On Mon, Mar 9, 2020, at 9:42 AM, Benjamin Eberlei wrote:
> Hi all,
> 
> I want to resurrect Dmitrys Attributes RFC that was rejected for 7.1 in
> 2016 with a few changes, incorporating feedback from the mailing list back
> then and from talking to previous no voters.
> 
> The RFC is at https://wiki.php.net/rfc/attributes_v2
> 
> A working patch is at https://github.com/beberlei/php-src/pull/2 though
> work around the details is still necessary.
> 
> The RFC contains a section with common criticism and objections to
> attributes, and I hope to have collected and responded to a good amount
> already from previous discussions.
> 
> There is also a fair amount of implementation detail still up for debate,
> which is noted in "Open Issues". I have pre-committed to one approach, but
> listed alternatives there. On these issues I am looking for your feedback.
> 
> greetings
> Benjamin

I am very excited to see this back, and overall I like the approach!

Thoughts in no special order:

* It's not entirely clear, but the values in an argument-carrying attribute are 
passed to its constructor variadically?  Viz:

<<Foo(1, 2, 3)>>
function stuff() {}

class Foo implements Attribute {
  public function __construct(int $first, int $second, int $third) { ... }
}

Yes?  (And then if you wanted to capture them all you could use a ...$args 
parameter in the constructor.)

* It looks like the only way to support named parameters would be to pass an 
associative array and decompose it yourself.  That's... better than nothing I 
guess but also we're back to the same lack of self-documentation we always 
lament.  Is there any opportunity to do named parameters in some other way?

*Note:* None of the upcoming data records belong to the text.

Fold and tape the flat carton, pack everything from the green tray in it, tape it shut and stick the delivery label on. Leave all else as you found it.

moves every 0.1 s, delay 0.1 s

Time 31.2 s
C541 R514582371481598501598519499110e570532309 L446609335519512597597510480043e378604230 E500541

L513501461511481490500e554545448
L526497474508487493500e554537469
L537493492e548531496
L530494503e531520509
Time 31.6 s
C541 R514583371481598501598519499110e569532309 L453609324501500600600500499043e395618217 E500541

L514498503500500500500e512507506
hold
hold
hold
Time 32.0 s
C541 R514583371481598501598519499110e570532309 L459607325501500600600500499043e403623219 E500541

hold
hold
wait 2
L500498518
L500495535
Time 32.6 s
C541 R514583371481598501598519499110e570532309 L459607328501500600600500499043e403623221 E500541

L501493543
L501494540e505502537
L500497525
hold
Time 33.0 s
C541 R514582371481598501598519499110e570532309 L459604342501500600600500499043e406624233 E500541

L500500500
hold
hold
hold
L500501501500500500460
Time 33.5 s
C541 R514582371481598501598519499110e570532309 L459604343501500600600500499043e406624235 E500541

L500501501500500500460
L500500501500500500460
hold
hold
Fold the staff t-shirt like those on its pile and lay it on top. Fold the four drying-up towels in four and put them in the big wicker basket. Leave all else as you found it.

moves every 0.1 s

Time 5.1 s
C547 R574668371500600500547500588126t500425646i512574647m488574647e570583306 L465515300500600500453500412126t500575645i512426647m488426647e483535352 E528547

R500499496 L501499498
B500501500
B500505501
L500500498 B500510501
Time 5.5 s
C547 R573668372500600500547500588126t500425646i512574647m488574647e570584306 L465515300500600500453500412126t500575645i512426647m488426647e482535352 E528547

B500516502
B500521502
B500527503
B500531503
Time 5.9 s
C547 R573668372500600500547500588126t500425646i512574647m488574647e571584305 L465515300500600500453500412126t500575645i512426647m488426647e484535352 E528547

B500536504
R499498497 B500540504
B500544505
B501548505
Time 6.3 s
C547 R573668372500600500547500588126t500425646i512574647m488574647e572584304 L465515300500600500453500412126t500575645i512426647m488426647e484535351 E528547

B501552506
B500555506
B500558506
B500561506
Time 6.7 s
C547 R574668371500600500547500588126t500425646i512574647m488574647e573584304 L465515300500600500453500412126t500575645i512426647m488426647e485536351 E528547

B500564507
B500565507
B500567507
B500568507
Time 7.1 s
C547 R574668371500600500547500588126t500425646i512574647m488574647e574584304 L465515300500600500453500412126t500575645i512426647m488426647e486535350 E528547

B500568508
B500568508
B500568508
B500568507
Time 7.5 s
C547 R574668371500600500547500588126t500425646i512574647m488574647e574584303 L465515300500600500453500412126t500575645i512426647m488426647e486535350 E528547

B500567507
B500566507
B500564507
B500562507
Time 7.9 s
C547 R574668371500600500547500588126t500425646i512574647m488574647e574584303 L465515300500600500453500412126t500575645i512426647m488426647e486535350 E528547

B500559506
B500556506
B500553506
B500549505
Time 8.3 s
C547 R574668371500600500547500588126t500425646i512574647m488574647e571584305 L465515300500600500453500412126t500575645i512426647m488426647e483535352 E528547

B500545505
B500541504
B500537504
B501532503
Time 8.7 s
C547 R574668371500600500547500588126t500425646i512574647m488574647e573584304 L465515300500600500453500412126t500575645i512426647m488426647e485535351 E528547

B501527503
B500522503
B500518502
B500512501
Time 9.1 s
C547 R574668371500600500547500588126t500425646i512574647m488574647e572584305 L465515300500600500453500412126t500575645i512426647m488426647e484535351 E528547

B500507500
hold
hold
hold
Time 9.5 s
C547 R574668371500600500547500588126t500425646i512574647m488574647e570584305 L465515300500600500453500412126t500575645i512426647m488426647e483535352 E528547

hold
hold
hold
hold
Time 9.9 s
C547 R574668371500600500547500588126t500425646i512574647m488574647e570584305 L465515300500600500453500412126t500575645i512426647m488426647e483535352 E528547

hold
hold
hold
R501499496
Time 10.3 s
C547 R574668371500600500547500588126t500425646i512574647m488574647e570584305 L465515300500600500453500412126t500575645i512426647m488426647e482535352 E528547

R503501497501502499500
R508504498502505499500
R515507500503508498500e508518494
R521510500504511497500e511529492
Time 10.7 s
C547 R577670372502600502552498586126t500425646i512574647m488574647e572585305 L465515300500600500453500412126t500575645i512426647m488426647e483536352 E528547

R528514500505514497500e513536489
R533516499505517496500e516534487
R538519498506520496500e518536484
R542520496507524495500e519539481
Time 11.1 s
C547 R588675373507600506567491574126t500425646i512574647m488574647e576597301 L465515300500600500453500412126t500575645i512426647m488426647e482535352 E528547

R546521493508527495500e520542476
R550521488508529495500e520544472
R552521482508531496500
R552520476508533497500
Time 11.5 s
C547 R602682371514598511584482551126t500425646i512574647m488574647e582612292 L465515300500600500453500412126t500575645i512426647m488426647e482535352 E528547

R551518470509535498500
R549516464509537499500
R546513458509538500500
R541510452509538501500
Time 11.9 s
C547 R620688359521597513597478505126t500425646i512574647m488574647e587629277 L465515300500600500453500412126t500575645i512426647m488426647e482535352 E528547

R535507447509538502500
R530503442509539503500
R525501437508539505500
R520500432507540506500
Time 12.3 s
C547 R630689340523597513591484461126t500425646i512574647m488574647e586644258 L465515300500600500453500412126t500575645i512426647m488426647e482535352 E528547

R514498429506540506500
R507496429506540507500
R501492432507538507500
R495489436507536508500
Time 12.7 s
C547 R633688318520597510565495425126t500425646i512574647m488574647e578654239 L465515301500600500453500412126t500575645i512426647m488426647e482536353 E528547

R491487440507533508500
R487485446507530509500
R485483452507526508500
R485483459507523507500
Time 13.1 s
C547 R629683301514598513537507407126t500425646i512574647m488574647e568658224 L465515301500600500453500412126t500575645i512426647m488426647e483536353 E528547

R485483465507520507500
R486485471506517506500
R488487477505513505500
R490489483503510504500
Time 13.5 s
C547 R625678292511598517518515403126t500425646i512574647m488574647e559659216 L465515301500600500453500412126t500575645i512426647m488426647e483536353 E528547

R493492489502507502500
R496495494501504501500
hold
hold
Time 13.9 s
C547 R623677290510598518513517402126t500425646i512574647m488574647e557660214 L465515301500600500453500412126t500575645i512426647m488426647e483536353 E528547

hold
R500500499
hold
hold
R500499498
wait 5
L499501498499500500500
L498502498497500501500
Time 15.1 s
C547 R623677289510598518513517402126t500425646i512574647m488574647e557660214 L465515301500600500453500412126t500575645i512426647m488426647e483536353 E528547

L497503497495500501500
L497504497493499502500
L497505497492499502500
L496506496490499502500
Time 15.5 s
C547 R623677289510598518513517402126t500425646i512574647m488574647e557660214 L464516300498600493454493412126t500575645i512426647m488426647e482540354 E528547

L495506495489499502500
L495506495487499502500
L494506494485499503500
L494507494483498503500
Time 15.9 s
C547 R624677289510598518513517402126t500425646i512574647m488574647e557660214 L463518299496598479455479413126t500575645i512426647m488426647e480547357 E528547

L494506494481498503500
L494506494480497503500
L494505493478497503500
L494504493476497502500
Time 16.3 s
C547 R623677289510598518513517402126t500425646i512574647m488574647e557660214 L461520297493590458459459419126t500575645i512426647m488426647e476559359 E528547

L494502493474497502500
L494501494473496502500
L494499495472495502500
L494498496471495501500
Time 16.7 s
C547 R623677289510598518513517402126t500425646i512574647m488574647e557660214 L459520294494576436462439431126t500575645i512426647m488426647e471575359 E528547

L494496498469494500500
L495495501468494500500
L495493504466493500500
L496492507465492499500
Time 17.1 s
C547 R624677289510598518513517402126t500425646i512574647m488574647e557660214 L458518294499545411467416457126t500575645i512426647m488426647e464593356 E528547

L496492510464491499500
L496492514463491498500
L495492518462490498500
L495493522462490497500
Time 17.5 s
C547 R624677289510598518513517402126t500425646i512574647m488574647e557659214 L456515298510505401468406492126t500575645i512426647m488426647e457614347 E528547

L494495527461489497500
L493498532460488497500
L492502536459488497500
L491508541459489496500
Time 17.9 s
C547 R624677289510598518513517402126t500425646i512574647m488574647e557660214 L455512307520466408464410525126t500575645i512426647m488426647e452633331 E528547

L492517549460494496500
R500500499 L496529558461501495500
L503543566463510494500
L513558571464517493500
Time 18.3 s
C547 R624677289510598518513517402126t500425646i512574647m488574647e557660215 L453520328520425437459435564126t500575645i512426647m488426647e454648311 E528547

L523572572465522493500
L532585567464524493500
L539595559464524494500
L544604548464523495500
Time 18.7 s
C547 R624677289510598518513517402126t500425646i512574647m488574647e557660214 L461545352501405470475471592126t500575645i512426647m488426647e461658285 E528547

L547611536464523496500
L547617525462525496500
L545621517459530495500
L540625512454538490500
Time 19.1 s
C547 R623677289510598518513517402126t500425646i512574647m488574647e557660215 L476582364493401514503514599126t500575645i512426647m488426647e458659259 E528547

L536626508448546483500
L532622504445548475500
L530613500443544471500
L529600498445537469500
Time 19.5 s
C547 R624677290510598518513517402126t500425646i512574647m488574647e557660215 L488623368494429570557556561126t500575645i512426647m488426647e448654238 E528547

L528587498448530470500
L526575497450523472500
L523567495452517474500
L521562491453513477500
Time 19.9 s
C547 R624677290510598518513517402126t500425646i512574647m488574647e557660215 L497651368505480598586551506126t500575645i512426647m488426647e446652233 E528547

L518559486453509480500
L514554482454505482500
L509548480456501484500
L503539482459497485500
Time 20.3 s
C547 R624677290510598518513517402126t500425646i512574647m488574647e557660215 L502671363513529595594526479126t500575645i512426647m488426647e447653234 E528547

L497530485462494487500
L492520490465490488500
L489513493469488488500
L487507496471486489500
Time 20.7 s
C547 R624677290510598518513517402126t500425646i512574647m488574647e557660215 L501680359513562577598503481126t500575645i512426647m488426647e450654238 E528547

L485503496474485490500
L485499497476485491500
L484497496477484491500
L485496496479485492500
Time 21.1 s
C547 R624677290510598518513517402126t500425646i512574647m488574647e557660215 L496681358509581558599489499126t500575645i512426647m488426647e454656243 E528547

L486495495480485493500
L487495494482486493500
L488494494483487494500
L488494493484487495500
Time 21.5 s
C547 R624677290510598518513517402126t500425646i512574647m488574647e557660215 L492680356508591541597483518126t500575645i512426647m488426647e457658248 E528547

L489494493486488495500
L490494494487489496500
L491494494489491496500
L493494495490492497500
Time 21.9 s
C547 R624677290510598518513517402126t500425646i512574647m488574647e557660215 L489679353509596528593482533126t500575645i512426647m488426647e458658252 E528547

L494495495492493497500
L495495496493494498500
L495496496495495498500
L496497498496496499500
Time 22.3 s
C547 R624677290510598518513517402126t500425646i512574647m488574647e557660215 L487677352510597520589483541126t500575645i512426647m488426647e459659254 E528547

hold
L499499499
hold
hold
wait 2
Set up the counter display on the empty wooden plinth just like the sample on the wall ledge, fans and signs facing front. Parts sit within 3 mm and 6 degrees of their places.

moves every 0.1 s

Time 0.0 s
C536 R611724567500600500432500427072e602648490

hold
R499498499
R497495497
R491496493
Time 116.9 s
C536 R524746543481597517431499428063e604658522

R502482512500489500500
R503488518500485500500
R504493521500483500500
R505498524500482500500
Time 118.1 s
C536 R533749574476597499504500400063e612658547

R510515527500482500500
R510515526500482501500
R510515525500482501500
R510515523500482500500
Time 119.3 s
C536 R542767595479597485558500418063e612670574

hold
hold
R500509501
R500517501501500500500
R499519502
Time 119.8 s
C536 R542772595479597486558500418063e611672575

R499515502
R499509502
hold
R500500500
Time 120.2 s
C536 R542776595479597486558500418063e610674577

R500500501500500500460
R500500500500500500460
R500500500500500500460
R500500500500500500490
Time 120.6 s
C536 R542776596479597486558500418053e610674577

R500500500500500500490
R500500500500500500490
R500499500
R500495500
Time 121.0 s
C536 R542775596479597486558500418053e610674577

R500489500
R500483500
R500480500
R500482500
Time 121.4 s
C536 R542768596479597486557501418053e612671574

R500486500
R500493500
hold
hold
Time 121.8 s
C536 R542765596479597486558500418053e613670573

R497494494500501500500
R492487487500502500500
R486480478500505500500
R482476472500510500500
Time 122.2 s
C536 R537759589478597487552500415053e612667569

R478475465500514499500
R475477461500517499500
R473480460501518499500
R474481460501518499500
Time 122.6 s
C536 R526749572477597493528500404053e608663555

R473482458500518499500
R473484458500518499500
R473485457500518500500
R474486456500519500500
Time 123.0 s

* Is it possible to inline a sub-object, or no?  Viz, is this legal, or would 
we want it to be legal (I'm assuming it's not at the moment):

<<Foo('a', 'b', Bar('baz'))>>
function stuff() {}

* I *really* dig how you can filter annotations to just those that match a 
certain parent class/interface.  That was one of the nicer parts of PSR-14 so 
I'm really glad to see the same "make the type system earn its keep" approach 
here.  It encourages packages to interface-tag their annotations so they can 
easily grab "just theirs".  +1

* The "more complex Doctrine ORM use-case" example includes inlining multiple 
annotations together: <<ORM\Id, ORM\Column, ORM\GeneratedValue>> .  Is that 
just an oops since that possibility was only just added to the Open Issues?


Regarding open issues:

* If constant expressions are easy enough to support, I don't see a reason not 
to support them.

* I'm torn on the marker interface.  On the one hand, a marker interface would 
make it easier to audit a package for all of its attributes; just grep for 
"implements Attribute".  I'm sad that we didn't get a marker interface in 
PSR-14 for that reason.  On the other, if it doesn't do anything except be a 
marker then it doesn't really offer anything else; and it also potentially 
makes it harder to add some special casing of attributes in the future, say to 
offer "if you want this extra attribute behavior, use this interface/base 
class/whatever."  I could go either way here.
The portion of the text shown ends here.